= Abraham E. Michelbacher =

Abraham Ezra Michelbacher (April 12, 1899 – May 22, 1991) was an American entomologist who served as a professor of entomology at the University of California, Berkeley. He worked at the experimental research station in Riverside. He specialized in the study of the Symphyla and other Myriapoda. In the 1950s he helped to articulate the idea of "integrated control", a conceptual basis for integrated pest management.

Michelbacher was born in Riverside, California and grew up at Newport with an early interest in fishing which remained a recreation through his life. He went to study agronomy at the Citrus Experiment Station which would later become the Riverside Campus from 1920 and here he was introduced to biological control by Harry Smith.
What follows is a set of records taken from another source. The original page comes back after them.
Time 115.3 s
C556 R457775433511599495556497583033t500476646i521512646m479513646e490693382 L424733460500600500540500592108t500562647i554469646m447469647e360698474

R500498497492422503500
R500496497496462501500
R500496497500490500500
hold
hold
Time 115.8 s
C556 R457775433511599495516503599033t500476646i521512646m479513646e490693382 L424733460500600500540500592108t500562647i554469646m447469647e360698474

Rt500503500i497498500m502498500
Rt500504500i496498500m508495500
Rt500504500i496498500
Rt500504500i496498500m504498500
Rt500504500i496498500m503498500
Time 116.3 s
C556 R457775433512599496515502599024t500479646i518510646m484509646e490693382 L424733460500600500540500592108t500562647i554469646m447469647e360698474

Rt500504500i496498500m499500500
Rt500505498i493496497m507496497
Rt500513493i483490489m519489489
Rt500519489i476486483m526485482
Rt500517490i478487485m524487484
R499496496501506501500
He received a BS in 1927, MS (1930) and finally a PhD in 1935. His graduate teachers included E.O. Essig. Michelbacher specialized in the systematics of Symphyla. He married bacteriologist Martha Meyer in 1927. He joined Berkeley as a laboratory assistant and became an assistant entomologist in 1943 and a full professor in 1956. His career research was largely on applied entomology dealing with the management of insects in agriculture, particularly in alfalfa cultivation. In 1939 he talked about discriminating use of insecticides at the 6th Pacific Science Congress. He also took an interest in the hymenopteran pollinators of cucurbits and gourds, making collection trips to South America. He talked about the possible application of New World bees for pollination at the International Congress of Entomology at Vienna. He retired in 1960 but continued field studies as an emeritus professor for 27 years.